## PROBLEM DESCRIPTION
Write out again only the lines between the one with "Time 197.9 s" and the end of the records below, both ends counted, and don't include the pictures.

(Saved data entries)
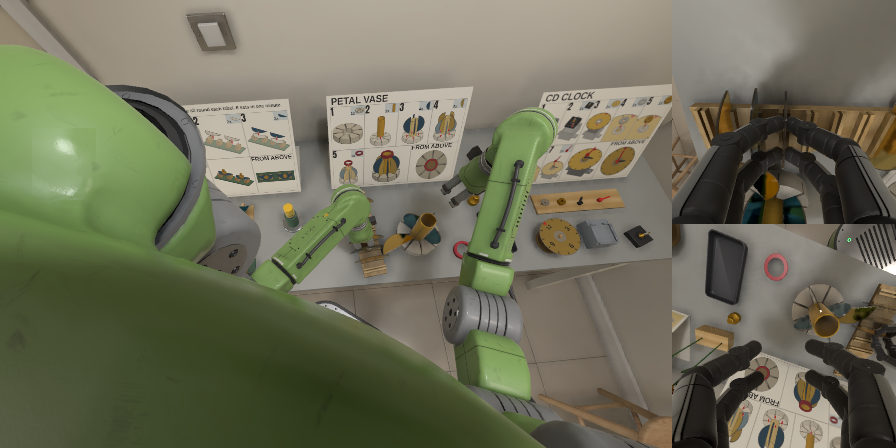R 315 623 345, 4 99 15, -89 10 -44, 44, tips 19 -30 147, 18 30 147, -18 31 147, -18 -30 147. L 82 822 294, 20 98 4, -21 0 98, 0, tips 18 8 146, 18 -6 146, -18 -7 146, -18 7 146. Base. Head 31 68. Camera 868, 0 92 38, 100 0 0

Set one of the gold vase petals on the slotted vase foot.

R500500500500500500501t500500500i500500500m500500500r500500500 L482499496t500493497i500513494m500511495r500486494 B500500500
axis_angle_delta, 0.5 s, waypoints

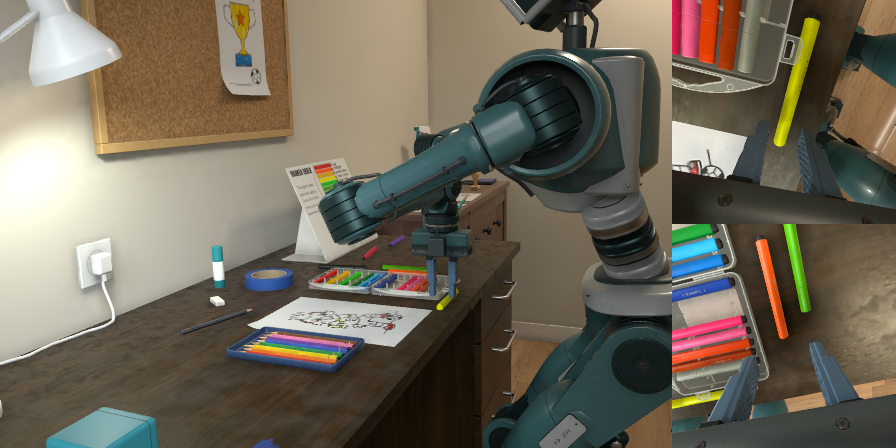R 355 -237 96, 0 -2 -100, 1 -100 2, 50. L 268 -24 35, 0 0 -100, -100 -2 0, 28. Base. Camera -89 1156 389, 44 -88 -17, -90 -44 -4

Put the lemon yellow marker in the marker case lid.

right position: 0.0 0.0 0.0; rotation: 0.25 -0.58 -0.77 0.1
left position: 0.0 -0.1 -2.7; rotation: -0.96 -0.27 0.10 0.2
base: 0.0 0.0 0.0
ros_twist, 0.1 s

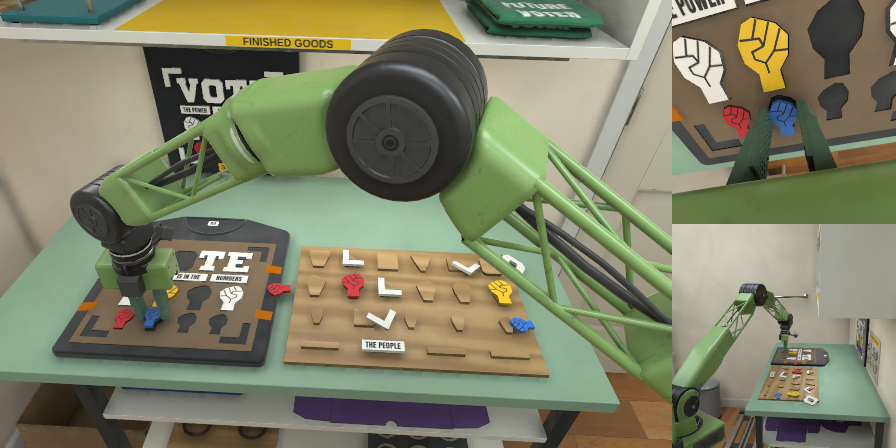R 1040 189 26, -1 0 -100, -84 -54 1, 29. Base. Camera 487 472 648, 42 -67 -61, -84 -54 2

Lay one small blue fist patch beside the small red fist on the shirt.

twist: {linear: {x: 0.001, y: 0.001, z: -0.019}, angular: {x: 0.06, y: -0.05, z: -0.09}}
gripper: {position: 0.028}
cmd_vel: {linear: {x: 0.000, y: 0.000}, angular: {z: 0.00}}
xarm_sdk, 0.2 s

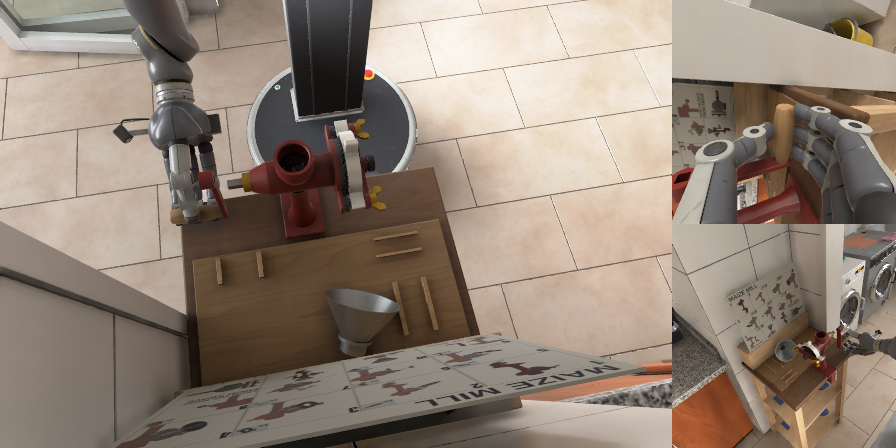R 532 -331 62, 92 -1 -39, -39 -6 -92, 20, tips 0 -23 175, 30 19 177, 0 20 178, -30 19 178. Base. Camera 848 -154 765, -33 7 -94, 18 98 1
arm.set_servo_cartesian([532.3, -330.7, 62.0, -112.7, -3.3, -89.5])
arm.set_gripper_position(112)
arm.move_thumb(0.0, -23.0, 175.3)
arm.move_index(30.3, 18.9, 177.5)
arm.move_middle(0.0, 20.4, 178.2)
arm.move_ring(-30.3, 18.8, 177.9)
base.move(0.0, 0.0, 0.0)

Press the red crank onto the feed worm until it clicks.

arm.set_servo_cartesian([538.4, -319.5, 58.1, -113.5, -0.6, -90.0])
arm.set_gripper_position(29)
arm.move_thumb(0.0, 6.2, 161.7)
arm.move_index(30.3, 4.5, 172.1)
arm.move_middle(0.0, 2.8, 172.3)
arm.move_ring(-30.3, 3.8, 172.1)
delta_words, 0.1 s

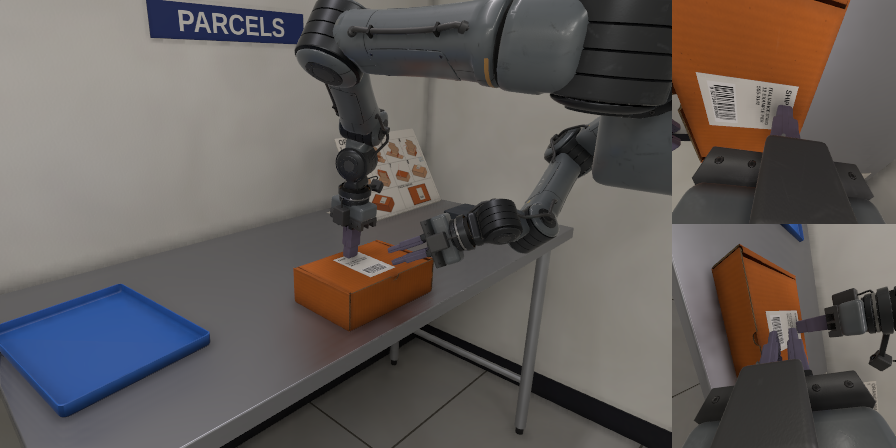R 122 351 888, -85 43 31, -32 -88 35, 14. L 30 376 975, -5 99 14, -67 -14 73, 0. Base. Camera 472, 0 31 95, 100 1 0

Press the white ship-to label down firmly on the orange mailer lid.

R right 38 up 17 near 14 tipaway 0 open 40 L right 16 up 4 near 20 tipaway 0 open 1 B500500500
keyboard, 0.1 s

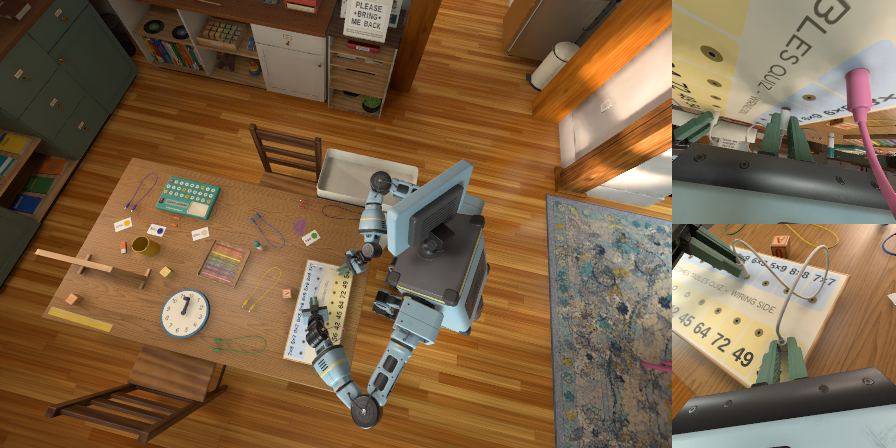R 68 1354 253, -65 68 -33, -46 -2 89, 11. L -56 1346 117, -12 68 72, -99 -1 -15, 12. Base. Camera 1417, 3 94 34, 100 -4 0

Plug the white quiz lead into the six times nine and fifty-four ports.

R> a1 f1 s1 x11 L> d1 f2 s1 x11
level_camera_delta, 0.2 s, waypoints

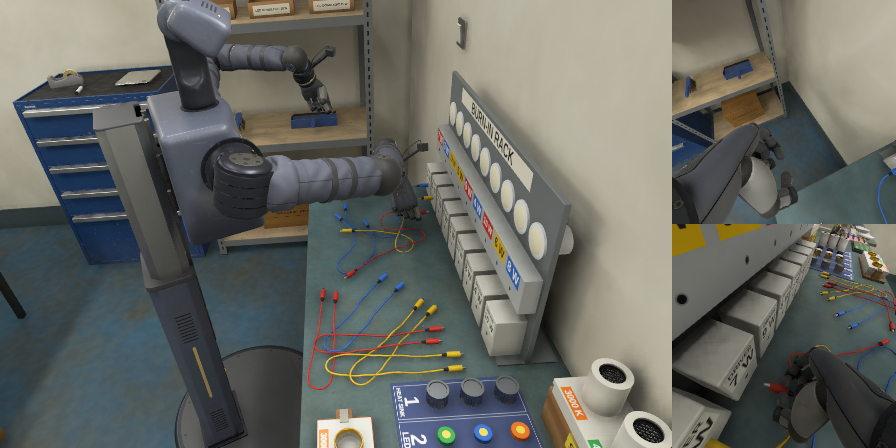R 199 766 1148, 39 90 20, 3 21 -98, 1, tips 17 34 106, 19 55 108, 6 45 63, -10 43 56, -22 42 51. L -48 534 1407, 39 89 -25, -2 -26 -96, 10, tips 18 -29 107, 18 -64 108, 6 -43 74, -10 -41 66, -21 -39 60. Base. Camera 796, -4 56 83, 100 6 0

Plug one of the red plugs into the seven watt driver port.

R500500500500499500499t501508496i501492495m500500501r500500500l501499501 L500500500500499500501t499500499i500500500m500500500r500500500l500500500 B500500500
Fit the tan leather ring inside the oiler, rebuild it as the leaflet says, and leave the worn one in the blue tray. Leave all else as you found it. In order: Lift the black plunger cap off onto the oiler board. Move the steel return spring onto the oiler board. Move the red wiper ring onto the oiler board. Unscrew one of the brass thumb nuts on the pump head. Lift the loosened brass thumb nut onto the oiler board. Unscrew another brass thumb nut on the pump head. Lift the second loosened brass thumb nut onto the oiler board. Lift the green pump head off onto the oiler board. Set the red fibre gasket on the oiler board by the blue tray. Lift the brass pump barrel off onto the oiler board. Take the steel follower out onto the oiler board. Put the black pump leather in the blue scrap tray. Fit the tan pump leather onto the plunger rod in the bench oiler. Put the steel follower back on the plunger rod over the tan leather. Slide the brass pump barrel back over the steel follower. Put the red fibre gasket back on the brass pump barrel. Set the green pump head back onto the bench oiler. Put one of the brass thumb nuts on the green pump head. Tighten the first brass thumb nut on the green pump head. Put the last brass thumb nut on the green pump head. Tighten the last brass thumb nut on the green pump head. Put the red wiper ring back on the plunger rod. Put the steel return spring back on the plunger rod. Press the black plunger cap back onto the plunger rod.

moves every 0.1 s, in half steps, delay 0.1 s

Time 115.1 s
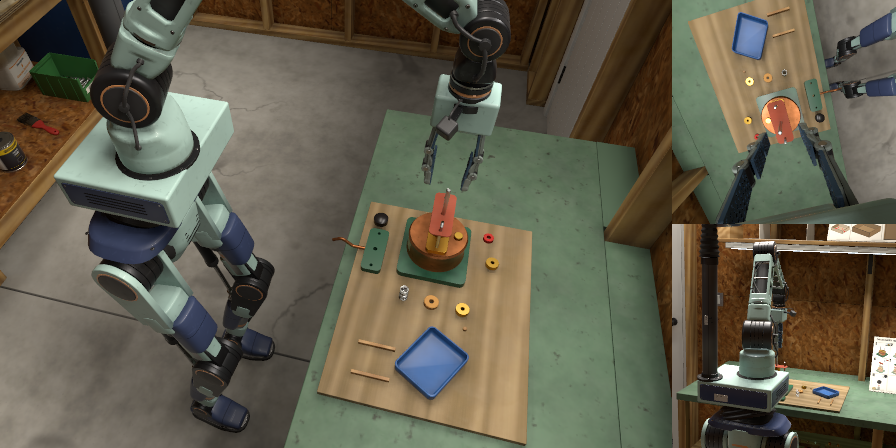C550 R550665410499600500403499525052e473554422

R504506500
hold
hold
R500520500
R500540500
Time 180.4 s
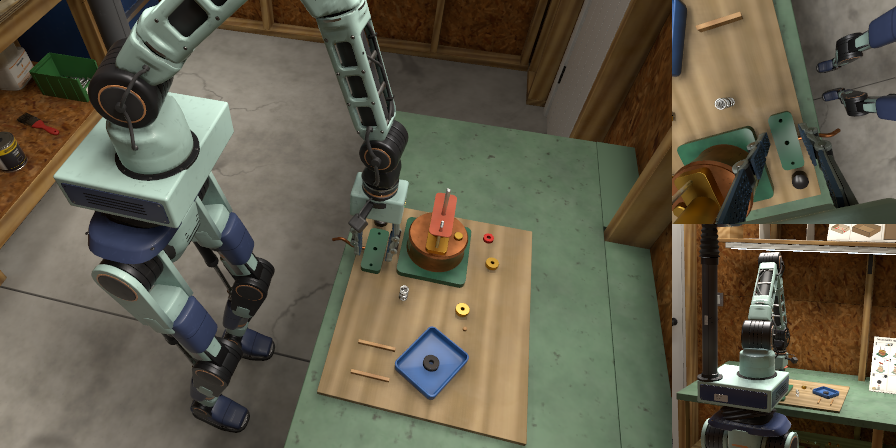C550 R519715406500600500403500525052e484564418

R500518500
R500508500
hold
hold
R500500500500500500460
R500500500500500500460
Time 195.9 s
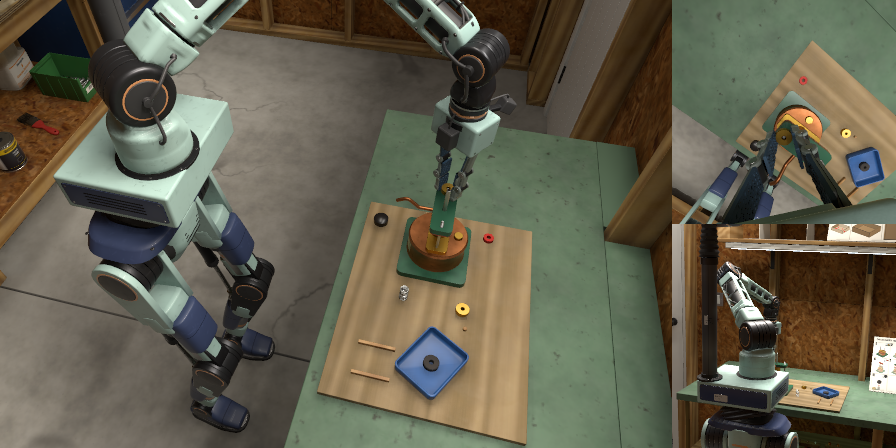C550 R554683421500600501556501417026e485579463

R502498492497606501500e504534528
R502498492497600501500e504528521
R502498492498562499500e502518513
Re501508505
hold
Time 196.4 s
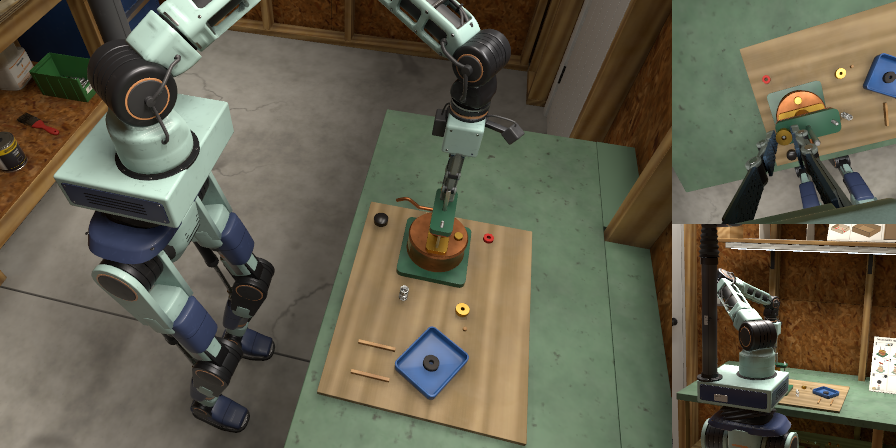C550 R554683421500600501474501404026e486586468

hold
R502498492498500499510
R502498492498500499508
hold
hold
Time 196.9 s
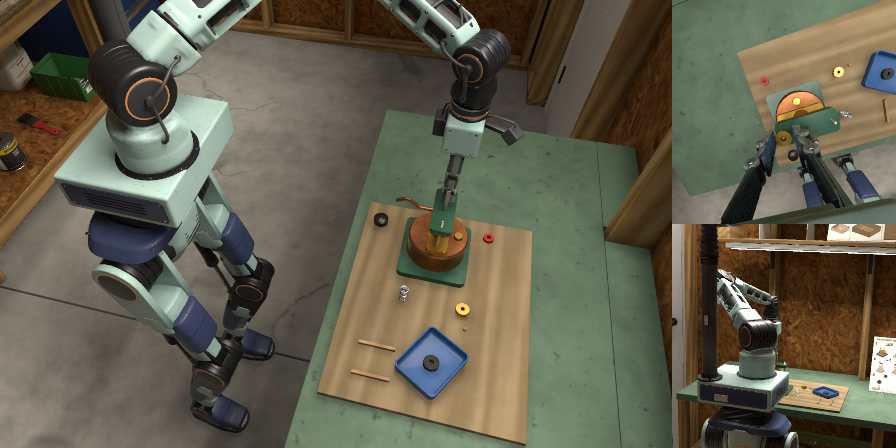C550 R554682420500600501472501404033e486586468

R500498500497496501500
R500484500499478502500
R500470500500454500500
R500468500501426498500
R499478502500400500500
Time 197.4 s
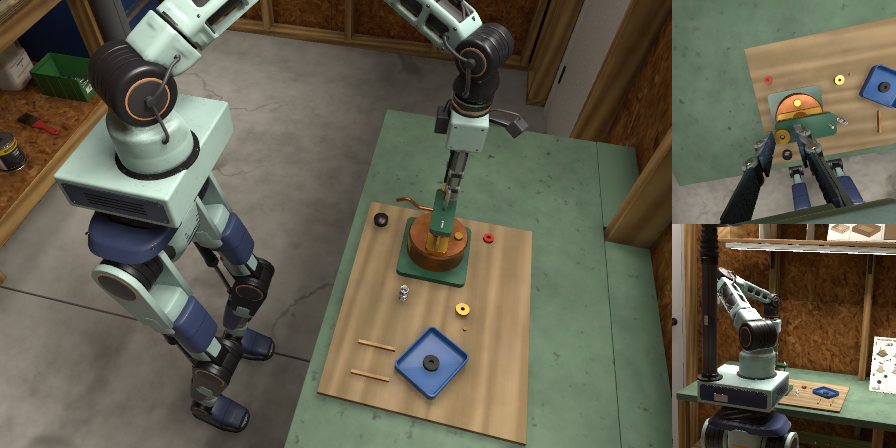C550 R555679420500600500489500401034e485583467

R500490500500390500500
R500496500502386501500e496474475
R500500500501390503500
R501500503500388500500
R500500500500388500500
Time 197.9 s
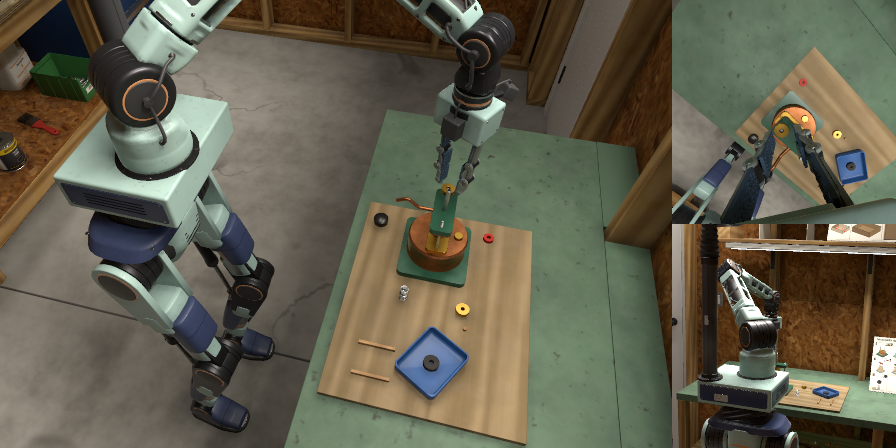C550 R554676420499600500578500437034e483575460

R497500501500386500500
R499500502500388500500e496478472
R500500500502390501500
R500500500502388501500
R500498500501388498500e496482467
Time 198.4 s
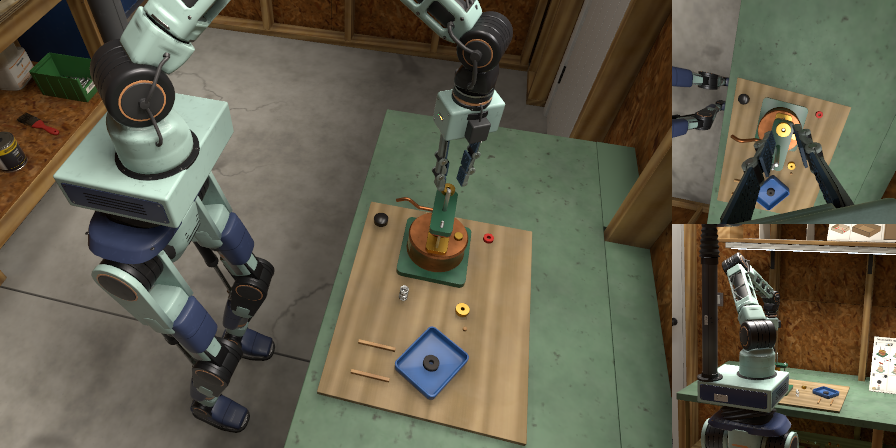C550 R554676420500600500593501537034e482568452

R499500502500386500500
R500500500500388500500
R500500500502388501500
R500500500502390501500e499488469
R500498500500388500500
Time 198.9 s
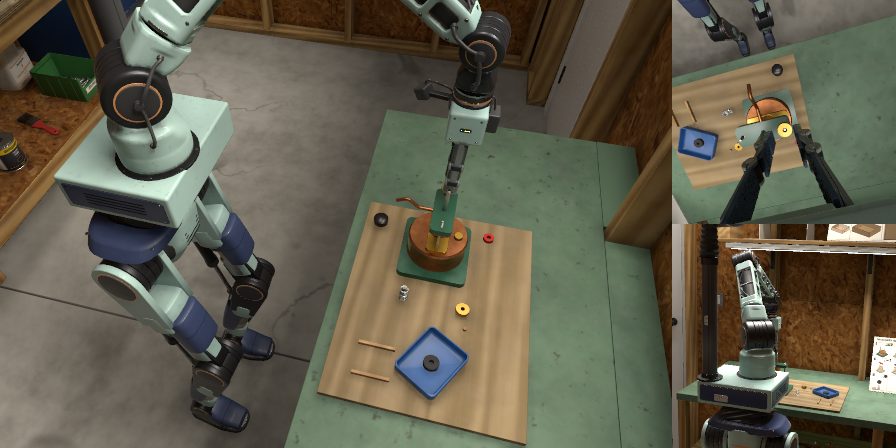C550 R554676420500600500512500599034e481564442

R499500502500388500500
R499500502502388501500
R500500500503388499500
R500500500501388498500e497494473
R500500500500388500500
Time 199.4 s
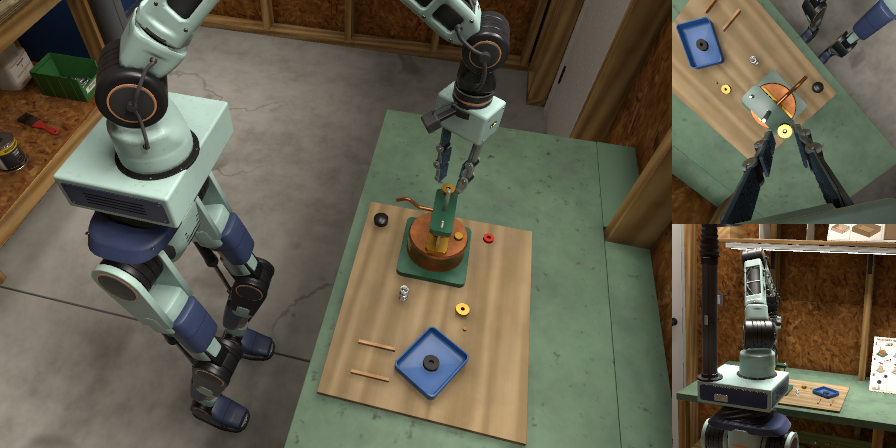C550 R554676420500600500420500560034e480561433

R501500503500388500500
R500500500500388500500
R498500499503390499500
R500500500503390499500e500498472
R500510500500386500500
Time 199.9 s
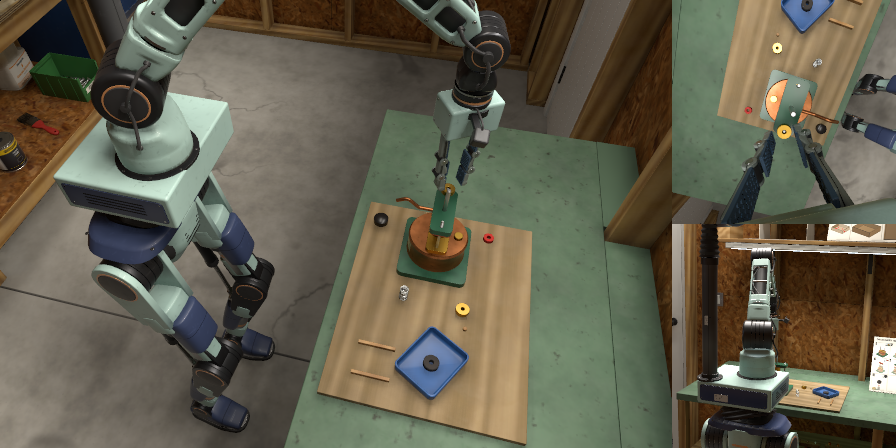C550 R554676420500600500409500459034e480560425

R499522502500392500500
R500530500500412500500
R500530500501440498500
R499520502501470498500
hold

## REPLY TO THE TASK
Time 197.9 s
C550 R554676420499600500578500437034e483575460

R497500501500386500500
R499500502500388500500e496478472
R500500500502390501500
R500500500502388501500
R500498500501388498500e496482467
Time 198.4 s
C550 R554676420500600500593501537034e482568452

R499500502500386500500
R500500500500388500500
R500500500502388501500
R500500500502390501500e499488469
R500498500500388500500
Time 198.9 s
C550 R554676420500600500512500599034e481564442

R499500502500388500500
R499500502502388501500
R500500500503388499500
R500500500501388498500e497494473
R500500500500388500500
Time 199.4 s
C550 R554676420500600500420500560034e480561433

R501500503500388500500
R500500500500388500500
R498500499503390499500
R500500500503390499500e500498472
R500510500500386500500
Time 199.9 s
C550 R554676420500600500409500459034e480560425

R499522502500392500500
R500530500500412500500
R500530500501440498500
R499520502501470498500
hold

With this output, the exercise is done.